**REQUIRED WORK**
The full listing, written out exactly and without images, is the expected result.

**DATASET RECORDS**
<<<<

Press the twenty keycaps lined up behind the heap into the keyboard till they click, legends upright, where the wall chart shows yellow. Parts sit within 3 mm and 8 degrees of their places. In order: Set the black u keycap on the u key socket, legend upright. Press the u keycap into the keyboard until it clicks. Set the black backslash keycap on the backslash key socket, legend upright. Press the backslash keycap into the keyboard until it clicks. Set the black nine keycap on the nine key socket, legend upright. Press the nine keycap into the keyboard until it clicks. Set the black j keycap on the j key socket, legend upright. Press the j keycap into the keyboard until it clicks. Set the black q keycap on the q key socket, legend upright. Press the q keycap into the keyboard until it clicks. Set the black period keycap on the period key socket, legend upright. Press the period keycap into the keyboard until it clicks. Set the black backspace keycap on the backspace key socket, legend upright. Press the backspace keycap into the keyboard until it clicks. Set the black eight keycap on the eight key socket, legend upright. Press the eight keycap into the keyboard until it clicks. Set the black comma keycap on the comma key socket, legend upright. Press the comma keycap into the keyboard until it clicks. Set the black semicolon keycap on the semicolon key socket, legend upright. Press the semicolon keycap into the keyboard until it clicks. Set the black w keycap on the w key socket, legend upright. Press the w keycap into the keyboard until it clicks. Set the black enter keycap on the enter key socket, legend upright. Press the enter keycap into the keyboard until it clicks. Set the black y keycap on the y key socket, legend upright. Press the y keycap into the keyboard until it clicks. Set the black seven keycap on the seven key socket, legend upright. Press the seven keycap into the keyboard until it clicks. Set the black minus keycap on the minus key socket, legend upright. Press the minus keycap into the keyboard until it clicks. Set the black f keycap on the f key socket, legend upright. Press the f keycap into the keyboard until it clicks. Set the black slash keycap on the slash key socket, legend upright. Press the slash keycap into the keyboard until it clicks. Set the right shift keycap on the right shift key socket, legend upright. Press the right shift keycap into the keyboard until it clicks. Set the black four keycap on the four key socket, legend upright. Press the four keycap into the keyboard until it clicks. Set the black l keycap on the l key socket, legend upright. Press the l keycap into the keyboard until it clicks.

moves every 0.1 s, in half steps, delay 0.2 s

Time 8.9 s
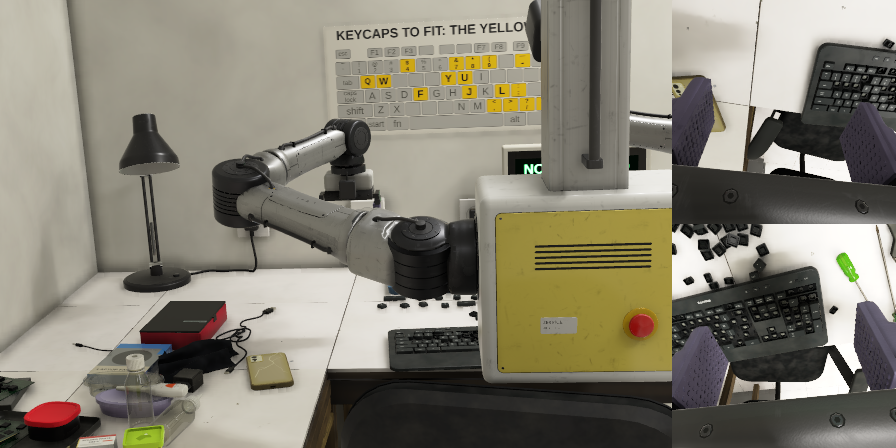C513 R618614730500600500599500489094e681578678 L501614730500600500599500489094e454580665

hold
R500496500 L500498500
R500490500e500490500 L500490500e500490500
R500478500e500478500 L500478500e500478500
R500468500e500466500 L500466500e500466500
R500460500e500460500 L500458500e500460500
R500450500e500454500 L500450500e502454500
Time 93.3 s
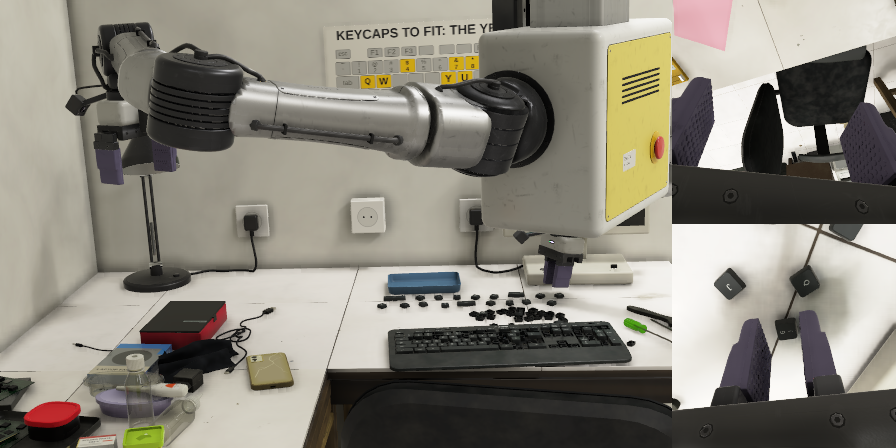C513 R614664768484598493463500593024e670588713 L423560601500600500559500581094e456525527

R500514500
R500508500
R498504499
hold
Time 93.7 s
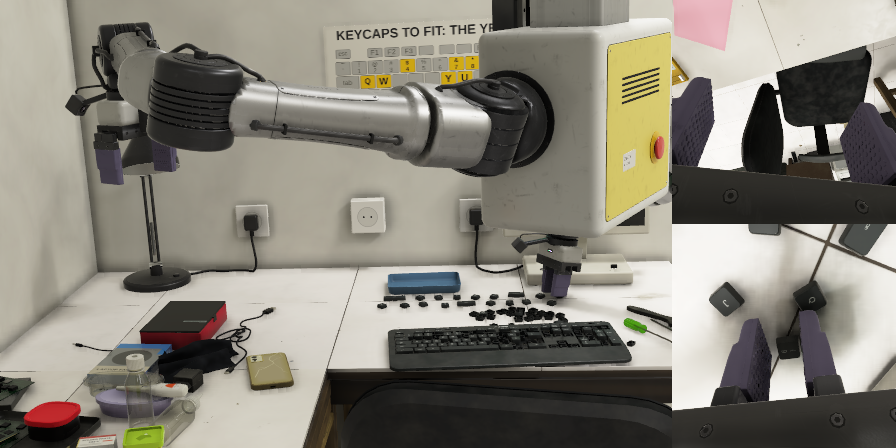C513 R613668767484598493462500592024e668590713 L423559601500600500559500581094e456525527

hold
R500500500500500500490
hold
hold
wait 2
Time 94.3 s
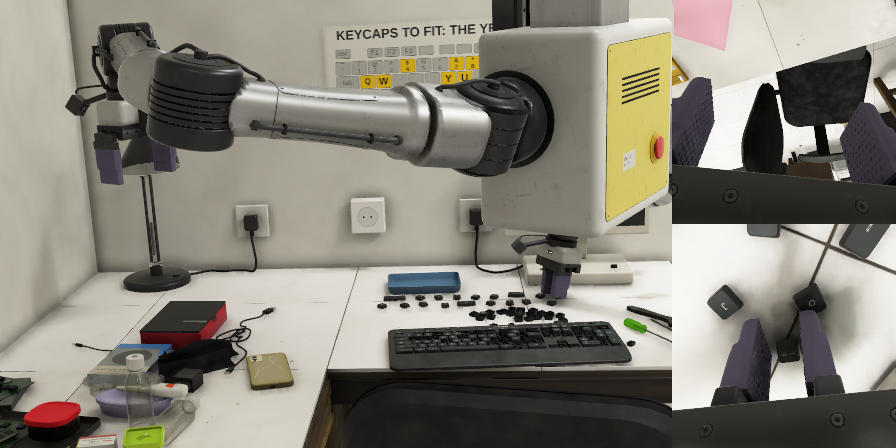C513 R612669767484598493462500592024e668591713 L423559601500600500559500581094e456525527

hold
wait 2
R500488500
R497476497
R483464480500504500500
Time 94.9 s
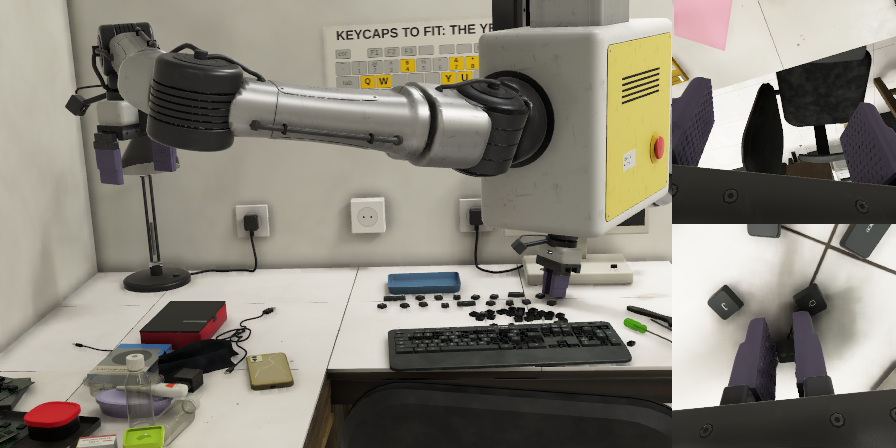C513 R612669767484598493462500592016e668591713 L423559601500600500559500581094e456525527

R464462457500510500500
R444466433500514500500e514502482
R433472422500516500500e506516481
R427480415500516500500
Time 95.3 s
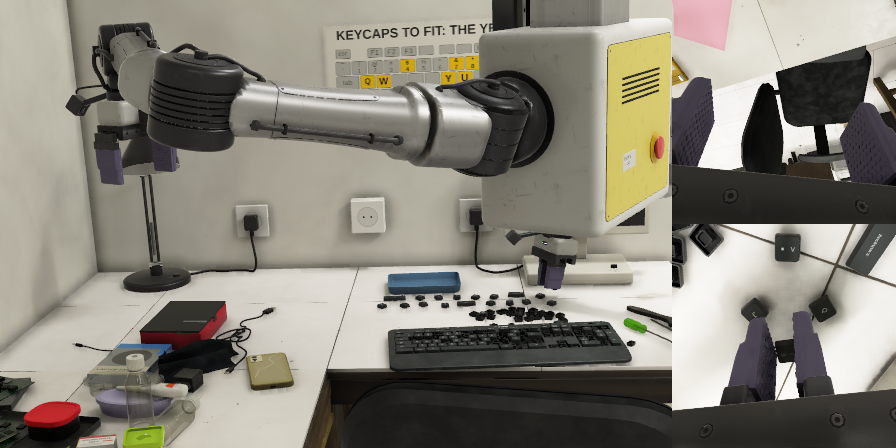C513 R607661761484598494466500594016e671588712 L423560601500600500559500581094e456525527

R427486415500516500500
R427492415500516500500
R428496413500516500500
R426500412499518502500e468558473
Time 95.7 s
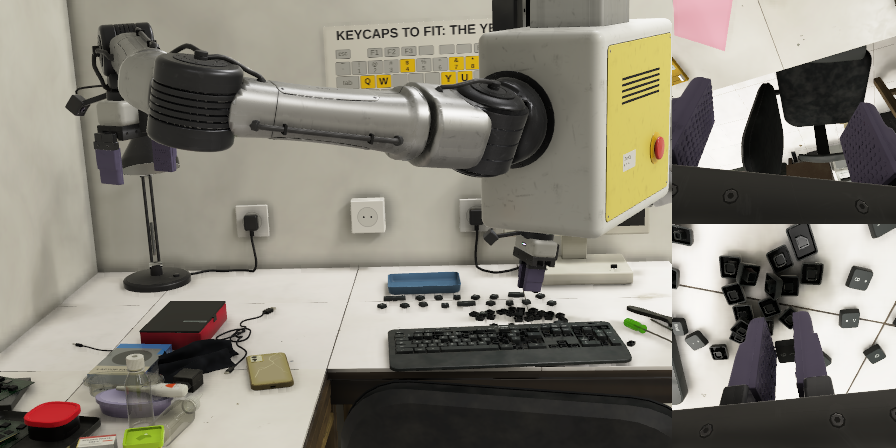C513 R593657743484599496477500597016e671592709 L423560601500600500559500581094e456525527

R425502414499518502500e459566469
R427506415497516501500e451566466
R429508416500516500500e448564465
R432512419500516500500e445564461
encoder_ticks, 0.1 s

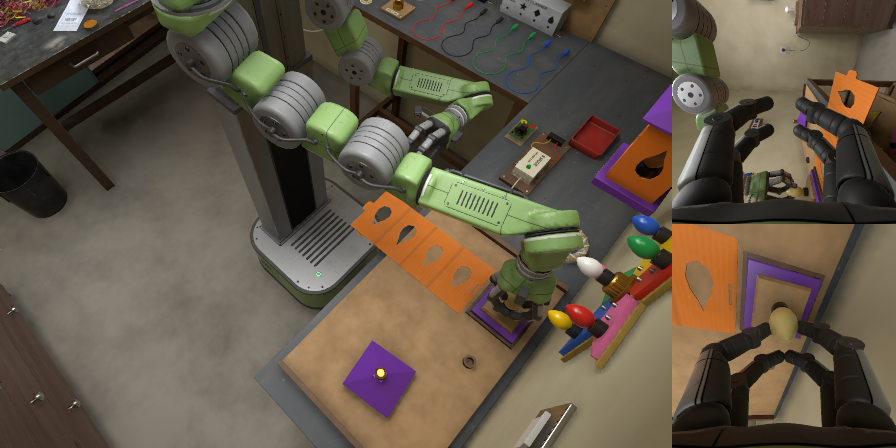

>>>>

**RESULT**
Press the twenty keycaps lined up behind the heap into the keyboard till they click, legends upright, where the wall chart shows yellow. Parts sit within 3 mm and 8 degrees of their places. In order: Set the black u keycap on the u key socket, legend upright. Press the u keycap into the keyboard until it clicks. Set the black backslash keycap on the backslash key socket, legend upright. Press the backslash keycap into the keyboard until it clicks. Set the black nine keycap on the nine key socket, legend upright. Press the nine keycap into the keyboard until it clicks. Set the black j keycap on the j key socket, legend upright. Press the j keycap into the keyboard until it clicks. Set the black q keycap on the q key socket, legend upright. Press the q keycap into the keyboard until it clicks. Set the black period keycap on the period key socket, legend upright. Press the period keycap into the keyboard until it clicks. Set the black backspace keycap on the backspace key socket, legend upright. Press the backspace keycap into the keyboard until it clicks. Set the black eight keycap on the eight key socket, legend upright. Press the eight keycap into the keyboard until it clicks. Set the black comma keycap on the comma key socket, legend upright. Press the comma keycap into the keyboard until it clicks. Set the black semicolon keycap on the semicolon key socket, legend upright. Press the semicolon keycap into the keyboard until it clicks. Set the black w keycap on the w key socket, legend upright. Press the w keycap into the keyboard until it clicks. Set the black enter keycap on the enter key socket, legend upright. Press the enter keycap into the keyboard until it clicks. Set the black y keycap on the y key socket, legend upright. Press the y keycap into the keyboard until it clicks. Set the black seven keycap on the seven key socket, legend upright. Press the seven keycap into the keyboard until it clicks. Set the black minus keycap on the minus key socket, legend upright. Press the minus keycap into the keyboard until it clicks. Set the black f keycap on the f key socket, legend upright. Press the f keycap into the keyboard until it clicks. Set the black slash keycap on the slash key socket, legend upright. Press the slash keycap into the keyboard until it clicks. Set the right shift keycap on the right shift key socket, legend upright. Press the right shift keycap into the keyboard until it clicks. Set the black four keycap on the four key socket, legend upright. Press the four keycap into the keyboard until it clicks. Set the black l keycap on the l key socket, legend upright. Press the l keycap into the keyboard until it clicks.

moves every 0.1 s, in half steps, delay 0.2 s

Time 8.9 s
C513 R618614730500600500599500489094e681578678 L501614730500600500599500489094e454580665

hold
R500496500 L500498500
R500490500e500490500 L500490500e500490500
R500478500e500478500 L500478500e500478500
R500468500e500466500 L500466500e500466500
R500460500e500460500 L500458500e500460500
R500450500e500454500 L500450500e502454500
Time 93.3 s
C513 R614664768484598493463500593024e670588713 L423560601500600500559500581094e456525527

R500514500
R500508500
R498504499
hold
Time 93.7 s
C513 R613668767484598493462500592024e668590713 L423559601500600500559500581094e456525527

hold
R500500500500500500490
hold
hold
wait 2
Time 94.3 s
C513 R612669767484598493462500592024e668591713 L423559601500600500559500581094e456525527

hold
wait 2
R500488500
R497476497
R483464480500504500500
Time 94.9 s
C513 R612669767484598493462500592016e668591713 L423559601500600500559500581094e456525527

R464462457500510500500
R444466433500514500500e514502482
R433472422500516500500e506516481
R427480415500516500500
Time 95.3 s
C513 R607661761484598494466500594016e671588712 L423560601500600500559500581094e456525527

R427486415500516500500
R427492415500516500500
R428496413500516500500
R426500412499518502500e468558473
Time 95.7 s
C513 R593657743484599496477500597016e671592709 L423560601500600500559500581094e456525527

R425502414499518502500e459566469
R427506415497516501500e451566466
R429508416500516500500e448564465
R432512419500516500500e445564461
encoder_ticks, 0.1 s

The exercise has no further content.